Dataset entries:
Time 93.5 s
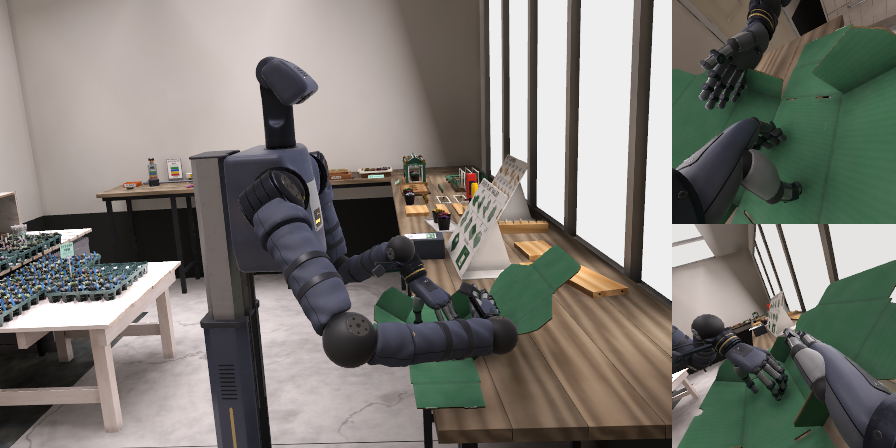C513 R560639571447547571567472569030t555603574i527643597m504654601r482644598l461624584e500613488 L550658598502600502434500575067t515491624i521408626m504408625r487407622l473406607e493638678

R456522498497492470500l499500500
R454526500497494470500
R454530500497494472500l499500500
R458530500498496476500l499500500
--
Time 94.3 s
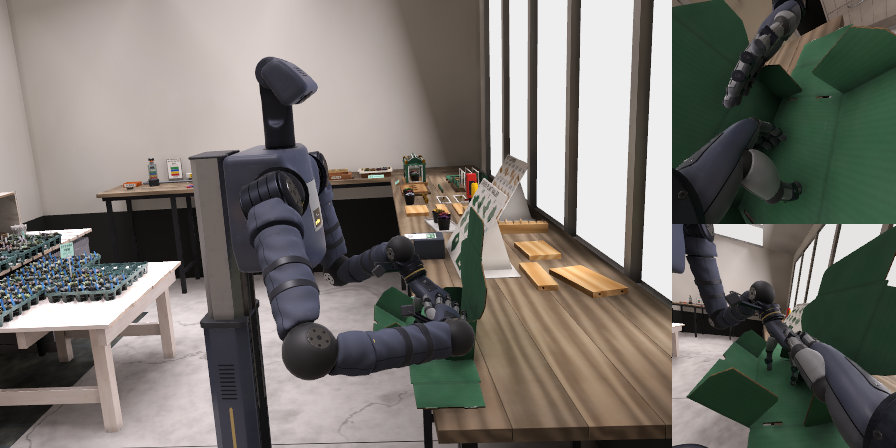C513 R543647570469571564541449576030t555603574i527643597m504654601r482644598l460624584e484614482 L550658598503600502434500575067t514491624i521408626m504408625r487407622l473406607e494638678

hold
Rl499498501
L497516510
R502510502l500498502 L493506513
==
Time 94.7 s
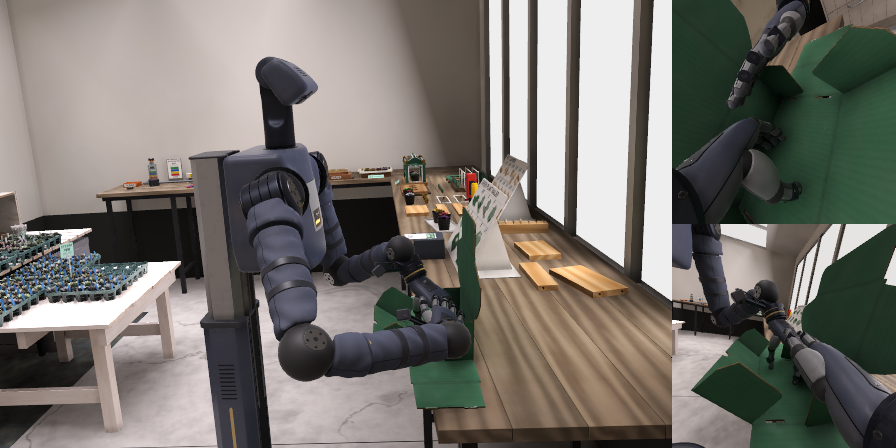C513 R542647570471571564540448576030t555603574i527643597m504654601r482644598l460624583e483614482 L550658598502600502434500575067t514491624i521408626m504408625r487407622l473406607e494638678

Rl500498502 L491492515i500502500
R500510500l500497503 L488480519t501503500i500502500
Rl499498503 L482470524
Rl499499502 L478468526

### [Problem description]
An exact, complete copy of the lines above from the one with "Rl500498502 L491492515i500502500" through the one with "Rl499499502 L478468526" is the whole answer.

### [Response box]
Rl500498502 L491492515i500502500
R500510500l500497503 L488480519t501503500i500502500
Rl499498503 L482470524
Rl499499502 L478468526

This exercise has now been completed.